Dengan pengobatan yang maksimal dan dengan bertambah majunya tindakan intervensi
dibidang kardiologi dan bedah pintas koroner, harapan hidup pasien angina pektoris menjadi
jauh lebih baik.6

28
DAFTAR PUSTAKA

1. Trisnohadi BH, Muhadi. Angina pektoris tak stabil/infark miokard akut tanpa elevasi ST.
Dalam: Sudoyo AW, Setyohadi B, Alwi I, Simadibrata M, Setiati S (Editor). Buku Ajar
Ilmu Penyakit Dalam. Edisi 6. Jilid II. Jakarta: Pusat Penerbitan Departemen Ilmu
Penyakit Dalam FKUI; 2014.h.1449-54.
2. Anwar TB. Nyeri Dada. e-USU Repository FKUSU; 2004.h.4.

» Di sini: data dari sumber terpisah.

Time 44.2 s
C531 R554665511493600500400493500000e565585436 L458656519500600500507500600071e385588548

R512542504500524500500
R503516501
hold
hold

3. Rahman AM. Angina Pektoris Stabil. Dalam: Sudoyo AW, Setyohadi B, Alwi I,
Simadibrata M, Setiati S. (Editor). Buku Ajar Ilmu Penyakit Dalam. Edisi 6. Jilid II.
Jakarta: Pusat Penerbitan Departemen Ilmu Penyakit Dalam FKUI; 2014.h.1611-17.
4. Hamm CW, Bertrand M, Braunwald E. A classification of unstable angina revisited.
Availavle from URL: http://circ.ahajournals.org/content/102/1/118.
5. Kosasih EN dan Kosasih AS. Tafsiran hasil pemeriksaan laboratorium klinik. Jakarta:
Karisma Publishing; 2008.h.326-8.
6. Gray, Huon H. Lecture Notes Kardiologi. Jakarta: Erlangga; 2005.